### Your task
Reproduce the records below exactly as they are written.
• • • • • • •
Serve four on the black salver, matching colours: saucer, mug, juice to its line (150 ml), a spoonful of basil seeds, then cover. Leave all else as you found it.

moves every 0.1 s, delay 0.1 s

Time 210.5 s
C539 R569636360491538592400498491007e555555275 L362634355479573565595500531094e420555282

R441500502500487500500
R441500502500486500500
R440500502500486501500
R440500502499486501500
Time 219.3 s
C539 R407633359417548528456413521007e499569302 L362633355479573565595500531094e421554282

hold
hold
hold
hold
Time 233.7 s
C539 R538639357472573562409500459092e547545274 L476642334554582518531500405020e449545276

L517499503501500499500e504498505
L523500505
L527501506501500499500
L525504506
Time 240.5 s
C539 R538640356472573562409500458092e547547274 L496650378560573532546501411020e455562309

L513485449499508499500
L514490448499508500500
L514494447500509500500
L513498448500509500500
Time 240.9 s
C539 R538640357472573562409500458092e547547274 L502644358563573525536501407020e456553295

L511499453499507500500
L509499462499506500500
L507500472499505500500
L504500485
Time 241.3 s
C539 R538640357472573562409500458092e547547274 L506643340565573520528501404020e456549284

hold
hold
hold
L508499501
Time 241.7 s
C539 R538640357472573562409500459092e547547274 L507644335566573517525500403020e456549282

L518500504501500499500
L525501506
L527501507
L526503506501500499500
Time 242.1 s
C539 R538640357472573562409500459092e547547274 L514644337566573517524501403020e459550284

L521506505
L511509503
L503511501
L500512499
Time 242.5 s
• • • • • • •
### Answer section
Serve four on the black salver, matching colours: saucer, mug, juice to its line (150 ml), a spoonful of basil seeds, then cover. Leave all else as you found it.

moves every 0.1 s, delay 0.1 s

Time 210.5 s
C539 R569636360491538592400498491007e555555275 L362634355479573565595500531094e420555282

R441500502500487500500
R441500502500486500500
R440500502500486501500
R440500502499486501500
Time 219.3 s
C539 R407633359417548528456413521007e499569302 L362633355479573565595500531094e421554282

hold
hold
hold
hold
Time 233.7 s
C539 R538639357472573562409500459092e547545274 L476642334554582518531500405020e449545276

L517499503501500499500e504498505
L523500505
L527501506501500499500
L525504506
Time 240.5 s
C539 R538640356472573562409500458092e547547274 L496650378560573532546501411020e455562309

L513485449499508499500
L514490448499508500500
L514494447500509500500
L513498448500509500500
Time 240.9 s
C539 R538640357472573562409500458092e547547274 L502644358563573525536501407020e456553295

L511499453499507500500
L509499462499506500500
L507500472499505500500
L504500485
Time 241.3 s
C539 R538640357472573562409500458092e547547274 L506643340565573520528501404020e456549284

hold
hold
hold
L508499501
Time 241.7 s
C539 R538640357472573562409500459092e547547274 L507644335566573517525500403020e456549282

L518500504501500499500
L525501506
L527501507
L526503506501500499500
Time 242.1 s
C539 R538640357472573562409500459092e547547274 L514644337566573517524501403020e459550284

L521506505
L511509503
L503511501
L500512499
Time 242.5 s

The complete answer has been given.